As we go about our lives, according to O’Keane, we tag experiences with emotions, which are then triggered later as we are reminded of them, but we never re-live them in quite the same way. “Is there ever a boundaried memory untouched by the present, like a walled cement garden?” she writes. The answer in her view is decidedly no, for each time we recall a moment, it is colored by who we have become since it happened.

“If there is anything that I have learned from my work with mentally ill patients it is that the achievement of an easy equilibrium between oneself and the world is what determines one’s happiness,” O’Keane writes.

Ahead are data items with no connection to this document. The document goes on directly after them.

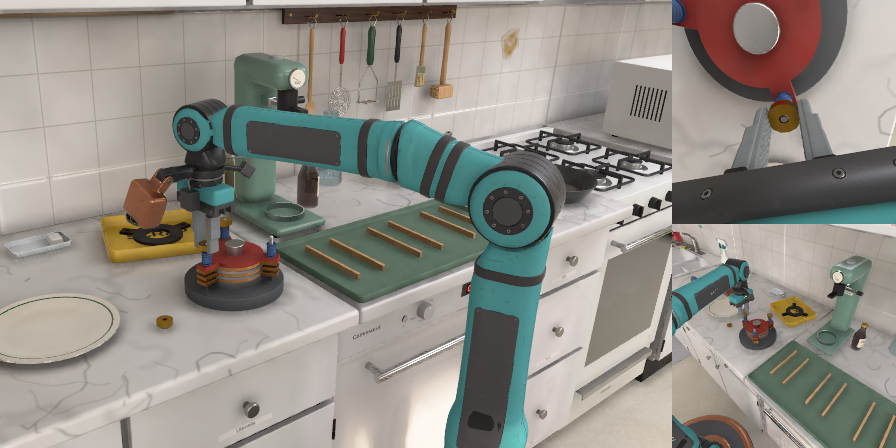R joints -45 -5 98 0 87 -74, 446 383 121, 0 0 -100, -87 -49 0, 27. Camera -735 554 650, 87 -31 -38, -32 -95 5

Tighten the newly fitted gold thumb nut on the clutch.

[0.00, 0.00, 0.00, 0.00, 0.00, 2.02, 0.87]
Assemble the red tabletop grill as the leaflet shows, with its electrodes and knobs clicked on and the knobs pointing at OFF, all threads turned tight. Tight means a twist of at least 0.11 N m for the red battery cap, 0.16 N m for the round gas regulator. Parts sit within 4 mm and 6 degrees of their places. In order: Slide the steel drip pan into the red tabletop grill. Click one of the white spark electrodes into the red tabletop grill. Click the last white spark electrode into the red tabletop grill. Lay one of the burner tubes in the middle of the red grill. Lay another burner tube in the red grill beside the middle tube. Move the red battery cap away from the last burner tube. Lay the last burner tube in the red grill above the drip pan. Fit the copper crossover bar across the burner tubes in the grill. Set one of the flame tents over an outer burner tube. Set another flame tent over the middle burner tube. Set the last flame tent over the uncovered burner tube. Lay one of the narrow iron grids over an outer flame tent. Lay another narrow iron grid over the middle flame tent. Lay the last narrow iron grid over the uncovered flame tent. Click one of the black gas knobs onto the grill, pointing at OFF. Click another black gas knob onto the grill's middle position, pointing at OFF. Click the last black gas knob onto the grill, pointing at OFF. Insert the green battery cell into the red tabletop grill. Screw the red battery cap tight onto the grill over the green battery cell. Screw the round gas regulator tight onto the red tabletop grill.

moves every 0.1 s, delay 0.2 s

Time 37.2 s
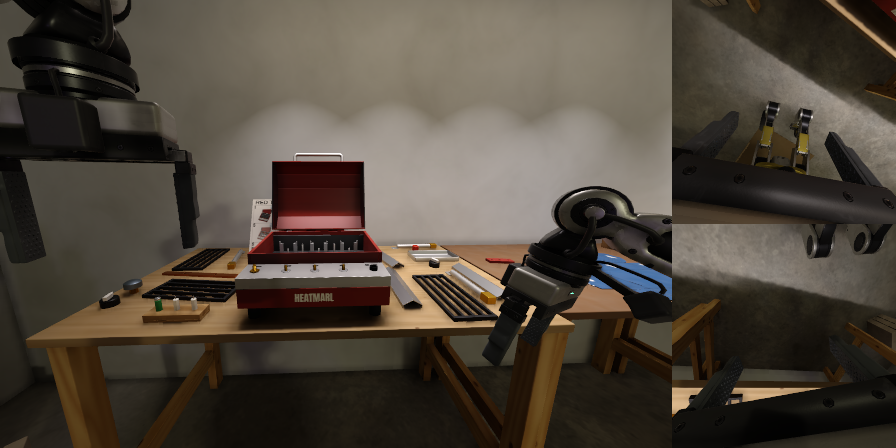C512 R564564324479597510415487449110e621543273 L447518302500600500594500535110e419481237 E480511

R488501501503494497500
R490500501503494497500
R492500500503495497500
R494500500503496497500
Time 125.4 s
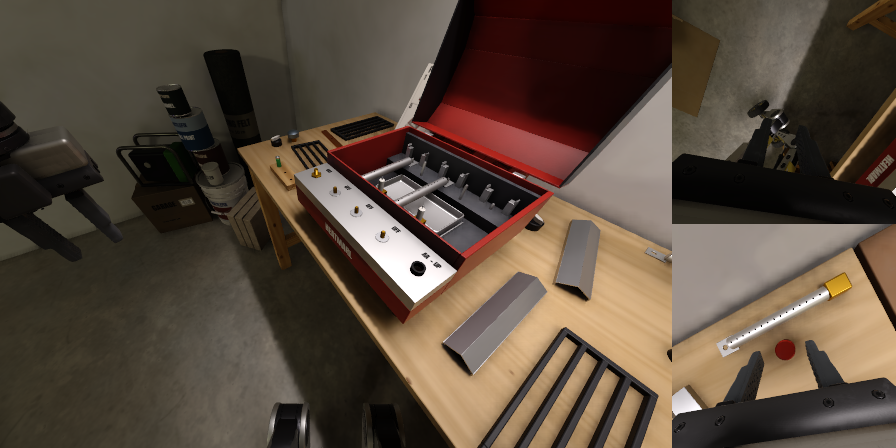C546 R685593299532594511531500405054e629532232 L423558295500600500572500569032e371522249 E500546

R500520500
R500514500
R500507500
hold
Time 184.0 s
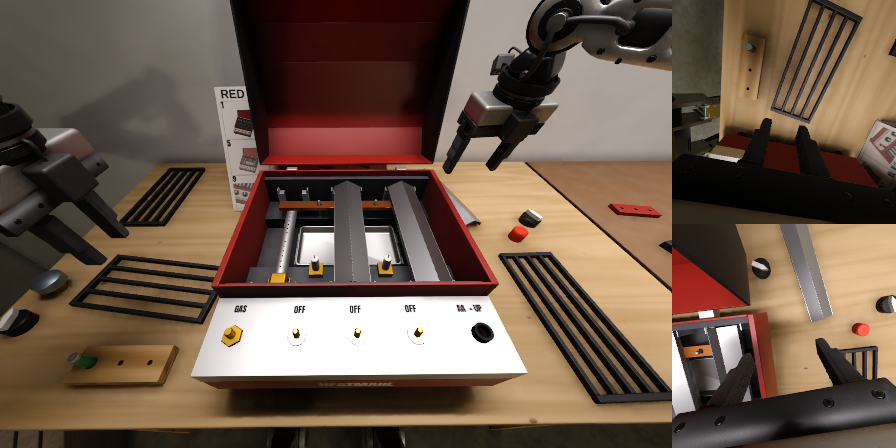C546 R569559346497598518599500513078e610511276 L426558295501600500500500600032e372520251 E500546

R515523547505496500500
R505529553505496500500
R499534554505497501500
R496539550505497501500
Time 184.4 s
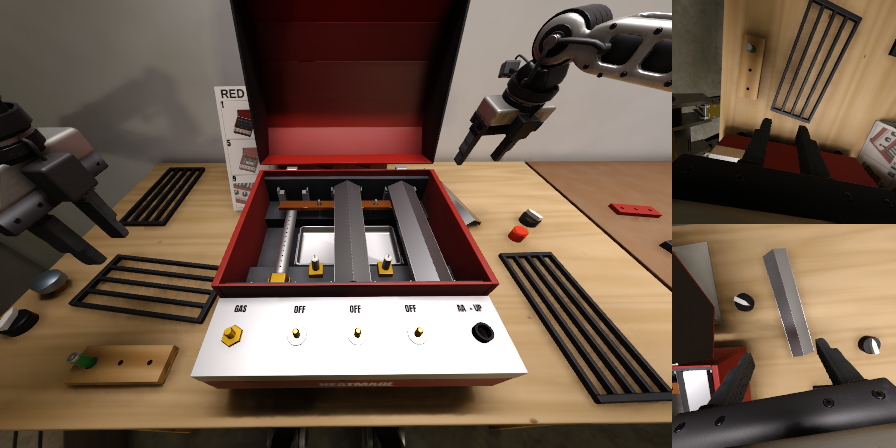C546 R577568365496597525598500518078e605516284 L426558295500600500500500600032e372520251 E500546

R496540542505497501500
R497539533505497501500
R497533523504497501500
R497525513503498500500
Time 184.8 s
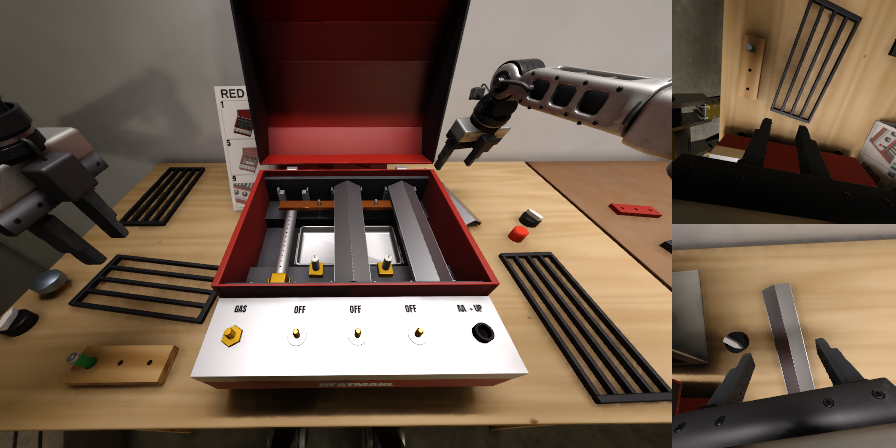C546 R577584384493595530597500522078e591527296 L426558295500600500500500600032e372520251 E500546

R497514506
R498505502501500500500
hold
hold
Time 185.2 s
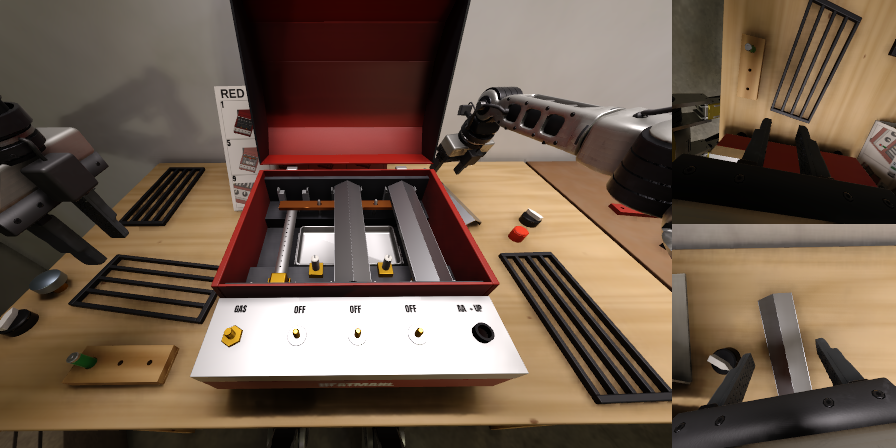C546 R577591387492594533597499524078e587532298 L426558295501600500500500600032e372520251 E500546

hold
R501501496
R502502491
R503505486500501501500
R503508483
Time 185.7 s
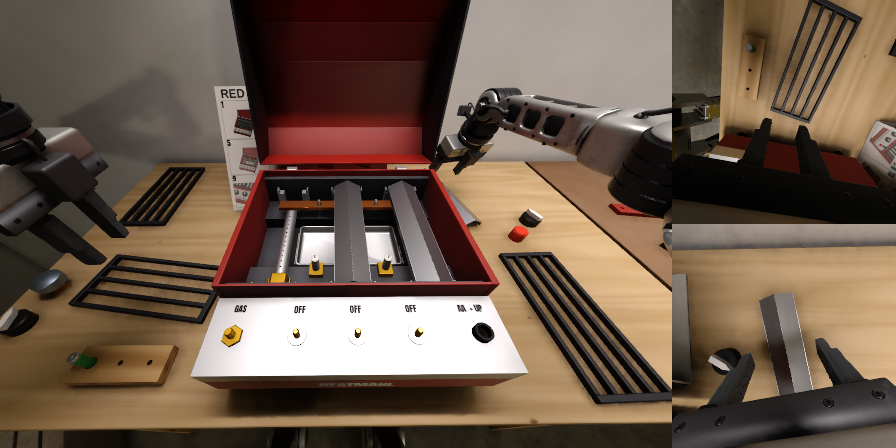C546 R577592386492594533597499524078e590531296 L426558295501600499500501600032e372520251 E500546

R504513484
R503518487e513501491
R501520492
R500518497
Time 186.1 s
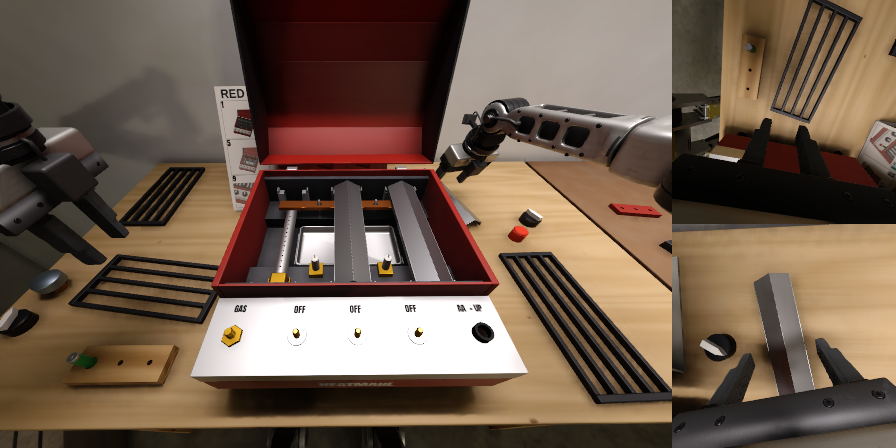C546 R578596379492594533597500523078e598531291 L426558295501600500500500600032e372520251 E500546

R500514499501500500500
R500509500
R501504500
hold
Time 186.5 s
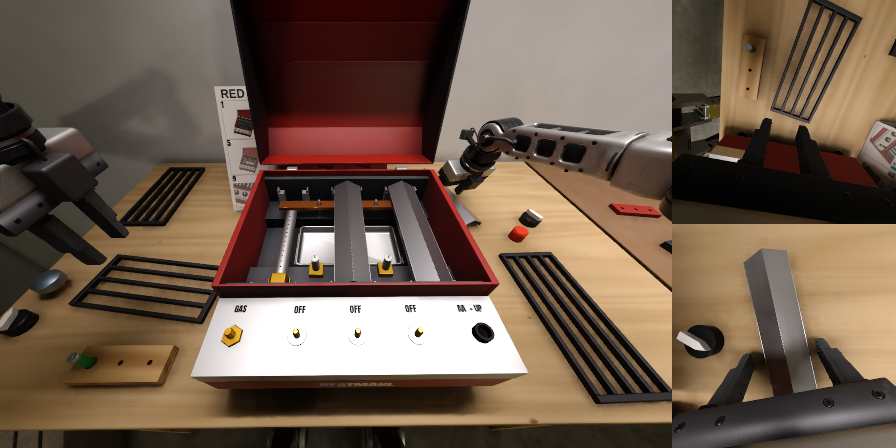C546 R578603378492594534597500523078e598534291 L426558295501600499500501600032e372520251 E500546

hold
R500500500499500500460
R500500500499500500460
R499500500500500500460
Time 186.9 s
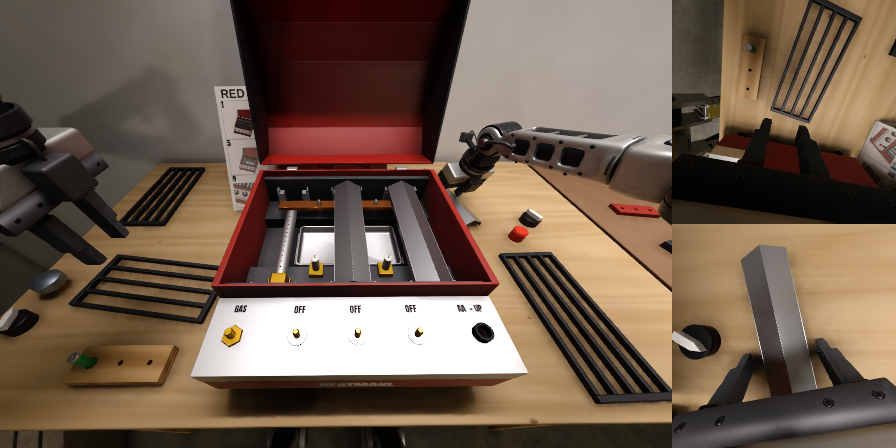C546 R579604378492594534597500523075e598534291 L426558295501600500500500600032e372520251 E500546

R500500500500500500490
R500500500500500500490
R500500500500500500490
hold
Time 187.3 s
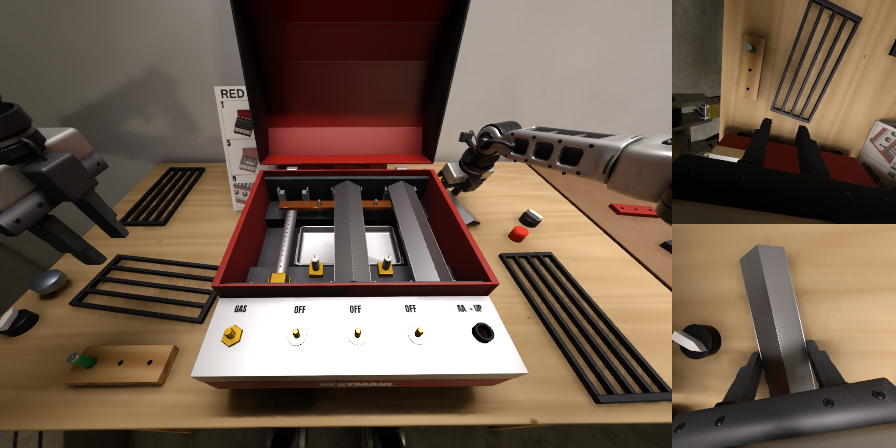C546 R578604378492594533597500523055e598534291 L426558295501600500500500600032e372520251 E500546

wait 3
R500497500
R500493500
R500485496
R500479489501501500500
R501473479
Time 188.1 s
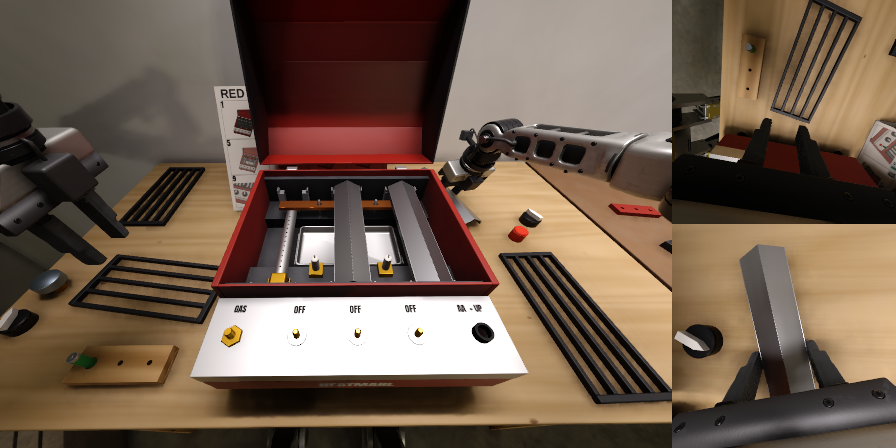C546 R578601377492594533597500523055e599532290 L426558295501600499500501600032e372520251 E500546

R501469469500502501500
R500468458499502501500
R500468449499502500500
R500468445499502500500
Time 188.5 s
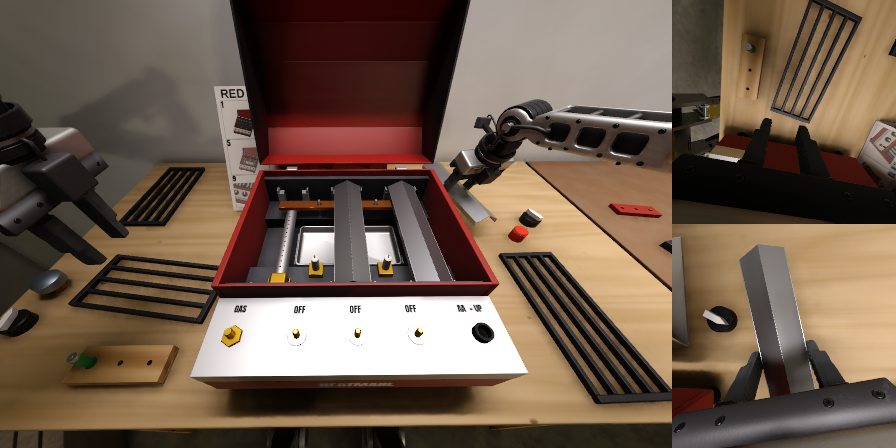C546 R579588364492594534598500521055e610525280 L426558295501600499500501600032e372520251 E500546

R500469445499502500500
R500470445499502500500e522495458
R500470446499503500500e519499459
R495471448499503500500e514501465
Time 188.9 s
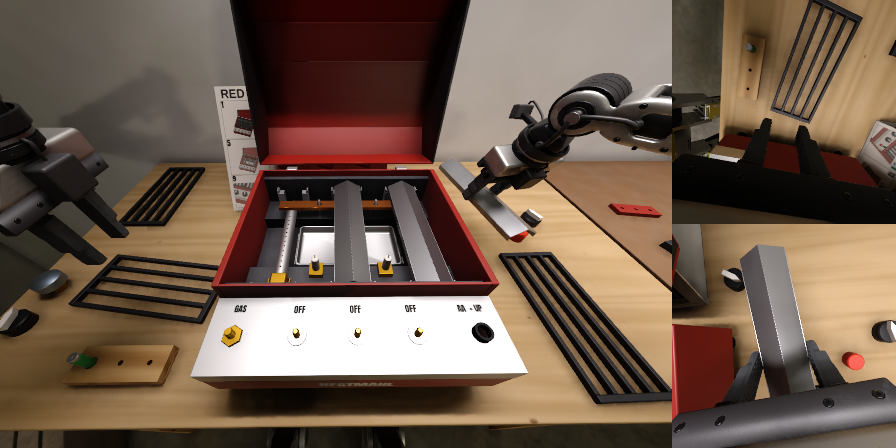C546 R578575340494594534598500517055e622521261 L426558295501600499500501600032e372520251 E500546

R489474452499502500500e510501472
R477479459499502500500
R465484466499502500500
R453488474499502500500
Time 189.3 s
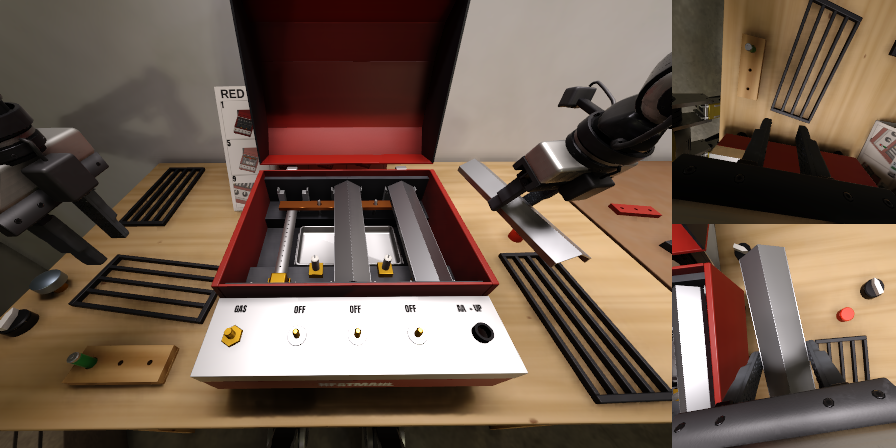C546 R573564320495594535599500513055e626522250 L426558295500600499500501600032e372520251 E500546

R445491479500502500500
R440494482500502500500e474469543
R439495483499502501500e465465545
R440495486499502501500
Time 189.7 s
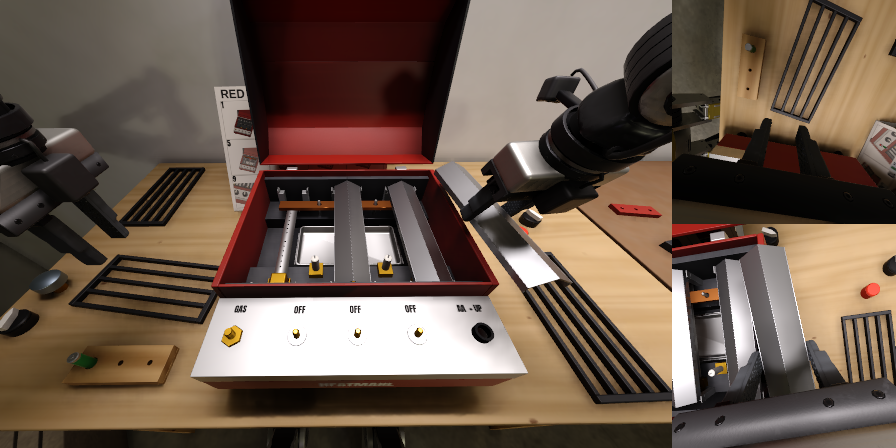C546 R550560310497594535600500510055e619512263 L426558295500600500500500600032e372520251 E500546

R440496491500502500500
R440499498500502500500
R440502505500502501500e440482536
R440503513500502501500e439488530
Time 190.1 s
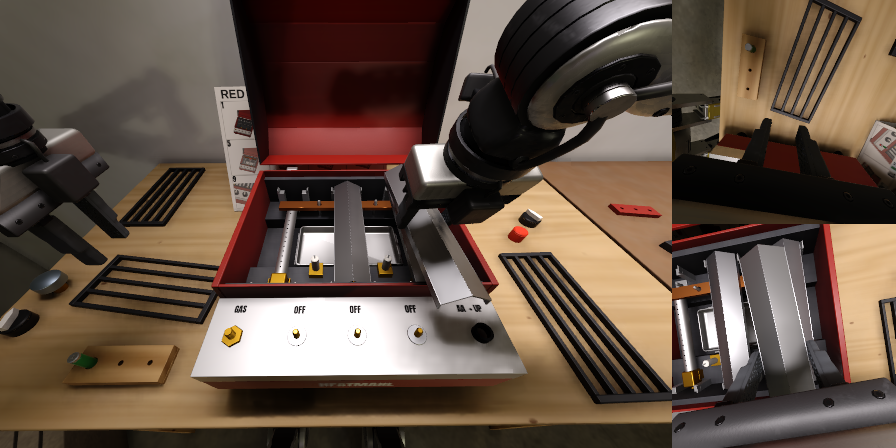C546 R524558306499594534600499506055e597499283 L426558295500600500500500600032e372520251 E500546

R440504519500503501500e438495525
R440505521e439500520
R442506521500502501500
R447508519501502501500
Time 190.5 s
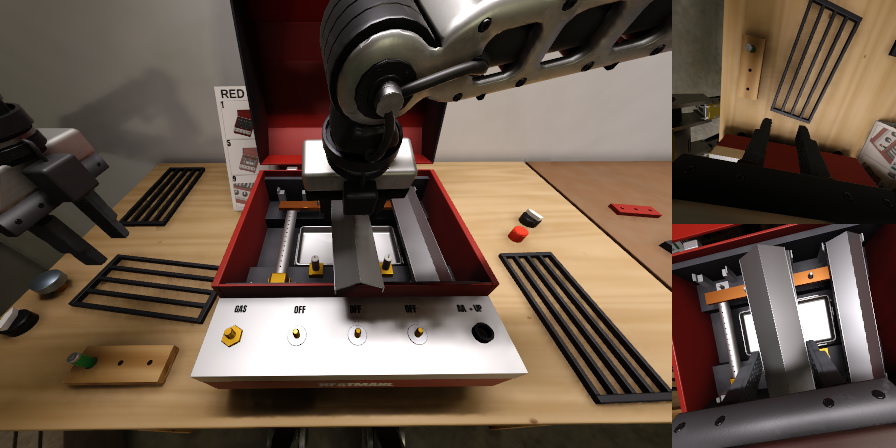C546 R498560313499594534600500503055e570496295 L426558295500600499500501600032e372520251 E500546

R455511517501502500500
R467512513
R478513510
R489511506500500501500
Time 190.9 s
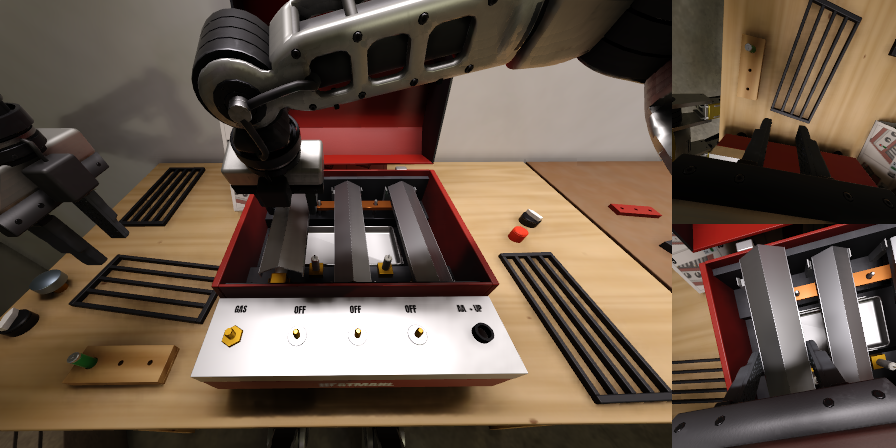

O’Keane’s book will be useful for anyone looking for a deep dive into how memory works, but it is not as much of a page-turner as “Projections.” Still, I was moved by both authors’ concerns for their patients and acknowledgement that science has only scratched the surface of learning how psychiatric illness works at a fundamental level in the brain. The double-edged sword here is that you are not alone, but also, no one really understands.

Yet, there is hope. The stories in both works reveal a range of humanity that is barely understood by people who devote their lives to the study of mental illness and is often stigmatized by those who do not. They are in some sense thank-you notes to the patients who have taught the authors about the nature of the brain and given them more to investigate in the future.

And while a person battling with delusions of paranoia may seem far removed from academic papers on genetically engineered mice, both authors argue that the gap between laboratory insights and clinical practice is narrowing. “As this science develops, psychiatric illness will become a major target of investigation, and I believe this will be the beginning of the ending of the stigmatization of psychiatric illness,” O’Keane writes.

“An important caveat here,” she adds, “is that most of my patients do not feel similarly optimistic.”